Ting Fang, Lihan Huang, Lijun Liu, Fan Mei, Jinquan Chen
Food control 2015 v.53 pp. 140-146
Salmonella, USDA, computer software, food safety, growth models, mathematical models, microbial growth, microorganisms, oysters, predictive microbiology, raw foods, serotypes, shelf life, spoilage, temperature
The main objective of this study was to develop the primary and secondary models to describe the growth kinetics of Salmonella as well as background microorganisms in raw, shucked oysters. Samples, inoculated with a cocktail of two Salmonella serotypes, S. Typhimurium (CICC22956) and S. Enteritidis (CICC21482), were incubated at 4, 8, 12, 16, 20, 25, 30, 33, 37, 40, and 43 °C. Growth of Salmonella was observed at all temperatures, except at 4 °C. The background microorganisms grew at all temperatures. All growth curves clearly exhibited lag, exponential and stationary phases, and were analyzed using the Huang growth model. Three secondary models (Ratkowsky square-root, Huang square-root, and Cardinal parameter models) were compared for evaluating the effect of temperature on bacterial growth rates. Data analysis was performed using IPMP 2013, a free predictive microbiology software tool developed by the USDA ARS.The Cardinal parameters model underestimated the specific rates of the microorganisms at low temperatures.
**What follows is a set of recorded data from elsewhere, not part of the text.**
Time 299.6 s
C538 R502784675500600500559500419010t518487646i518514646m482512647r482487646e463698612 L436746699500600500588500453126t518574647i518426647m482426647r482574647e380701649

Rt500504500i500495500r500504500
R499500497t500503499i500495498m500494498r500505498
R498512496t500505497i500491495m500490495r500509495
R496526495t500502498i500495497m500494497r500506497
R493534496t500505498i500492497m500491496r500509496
The Huang square-root model was more suitable than the Ratkowsky square-root model for describing the effect of temperature on growth of Salmonella, while the Ratkowsky square-root model, on the other hand, was more suitable for background microorganisms. For both Salmonella and background microorganisms, the logarithms of the lag phase were expressed as linear functions of the logarithms of specific growth rates. The results of this study can be used by the food retailers and regulatory agencies to estimate the microbial shelf-life of raw, shucked oysters.